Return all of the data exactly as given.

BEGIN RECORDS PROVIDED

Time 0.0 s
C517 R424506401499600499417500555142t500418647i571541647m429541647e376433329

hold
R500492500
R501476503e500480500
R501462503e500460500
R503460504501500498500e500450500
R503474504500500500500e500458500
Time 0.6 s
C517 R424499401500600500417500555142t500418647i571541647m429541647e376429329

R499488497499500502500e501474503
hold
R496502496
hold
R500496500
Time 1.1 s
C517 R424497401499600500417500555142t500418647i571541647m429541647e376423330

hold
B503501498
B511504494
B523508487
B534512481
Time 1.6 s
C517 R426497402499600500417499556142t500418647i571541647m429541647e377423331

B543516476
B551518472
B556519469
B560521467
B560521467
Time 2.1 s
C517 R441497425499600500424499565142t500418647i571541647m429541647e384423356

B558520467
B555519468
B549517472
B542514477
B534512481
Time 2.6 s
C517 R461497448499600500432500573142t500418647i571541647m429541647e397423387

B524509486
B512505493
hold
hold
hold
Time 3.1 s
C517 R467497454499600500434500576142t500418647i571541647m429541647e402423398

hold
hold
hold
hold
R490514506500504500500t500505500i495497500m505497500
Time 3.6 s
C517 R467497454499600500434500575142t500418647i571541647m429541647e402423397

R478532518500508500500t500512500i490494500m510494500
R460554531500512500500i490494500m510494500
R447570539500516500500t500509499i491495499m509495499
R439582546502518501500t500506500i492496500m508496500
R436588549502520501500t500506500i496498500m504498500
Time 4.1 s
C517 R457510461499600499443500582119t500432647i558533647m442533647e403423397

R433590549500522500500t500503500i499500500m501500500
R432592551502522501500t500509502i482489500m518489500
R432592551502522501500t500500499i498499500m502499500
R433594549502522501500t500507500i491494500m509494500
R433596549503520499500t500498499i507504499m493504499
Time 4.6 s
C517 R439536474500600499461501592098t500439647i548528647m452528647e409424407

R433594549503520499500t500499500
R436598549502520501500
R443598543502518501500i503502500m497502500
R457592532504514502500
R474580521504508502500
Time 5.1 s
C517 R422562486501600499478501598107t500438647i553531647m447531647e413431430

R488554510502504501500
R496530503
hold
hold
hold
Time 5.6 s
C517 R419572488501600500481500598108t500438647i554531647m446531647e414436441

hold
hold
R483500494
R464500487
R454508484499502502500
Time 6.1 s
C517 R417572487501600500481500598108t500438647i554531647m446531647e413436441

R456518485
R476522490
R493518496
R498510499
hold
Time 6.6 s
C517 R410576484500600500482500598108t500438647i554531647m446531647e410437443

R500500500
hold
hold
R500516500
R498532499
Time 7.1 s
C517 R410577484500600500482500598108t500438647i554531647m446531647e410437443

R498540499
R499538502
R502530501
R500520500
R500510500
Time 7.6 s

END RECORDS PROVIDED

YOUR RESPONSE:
Time 0.0 s
C517 R424506401499600499417500555142t500418647i571541647m429541647e376433329

hold
R500492500
R501476503e500480500
R501462503e500460500
R503460504501500498500e500450500
R503474504500500500500e500458500
Time 0.6 s
C517 R424499401500600500417500555142t500418647i571541647m429541647e376429329

R499488497499500502500e501474503
hold
R496502496
hold
R500496500
Time 1.1 s
C517 R424497401499600500417500555142t500418647i571541647m429541647e376423330

hold
B503501498
B511504494
B523508487
B534512481
Time 1.6 s
C517 R426497402499600500417499556142t500418647i571541647m429541647e377423331

B543516476
B551518472
B556519469
B560521467
B560521467
Time 2.1 s
C517 R441497425499600500424499565142t500418647i571541647m429541647e384423356

B558520467
B555519468
B549517472
B542514477
B534512481
Time 2.6 s
C517 R461497448499600500432500573142t500418647i571541647m429541647e397423387

B524509486
B512505493
hold
hold
hold
Time 3.1 s
C517 R467497454499600500434500576142t500418647i571541647m429541647e402423398

hold
hold
hold
hold
R490514506500504500500t500505500i495497500m505497500
Time 3.6 s
C517 R467497454499600500434500575142t500418647i571541647m429541647e402423397

R478532518500508500500t500512500i490494500m510494500
R460554531500512500500i490494500m510494500
R447570539500516500500t500509499i491495499m509495499
R439582546502518501500t500506500i492496500m508496500
R436588549502520501500t500506500i496498500m504498500
Time 4.1 s
C517 R457510461499600499443500582119t500432647i558533647m442533647e403423397

R433590549500522500500t500503500i499500500m501500500
R432592551502522501500t500509502i482489500m518489500
R432592551502522501500t500500499i498499500m502499500
R433594549502522501500t500507500i491494500m509494500
R433596549503520499500t500498499i507504499m493504499
Time 4.6 s
C517 R439536474500600499461501592098t500439647i548528647m452528647e409424407

R433594549503520499500t500499500
R436598549502520501500
R443598543502518501500i503502500m497502500
R457592532504514502500
R474580521504508502500
Time 5.1 s
C517 R422562486501600499478501598107t500438647i553531647m447531647e413431430

R488554510502504501500
R496530503
hold
hold
hold
Time 5.6 s
C517 R419572488501600500481500598108t500438647i554531647m446531647e414436441

hold
hold
R483500494
R464500487
R454508484499502502500
Time 6.1 s
C517 R417572487501600500481500598108t500438647i554531647m446531647e413436441

R456518485
R476522490
R493518496
R498510499
hold
Time 6.6 s
C517 R410576484500600500482500598108t500438647i554531647m446531647e410437443

R500500500
hold
hold
R500516500
R498532499
Time 7.1 s
C517 R410577484500600500482500598108t500438647i554531647m446531647e410437443

R498540499
R499538502
R502530501
R500520500
R500510500
Time 7.6 s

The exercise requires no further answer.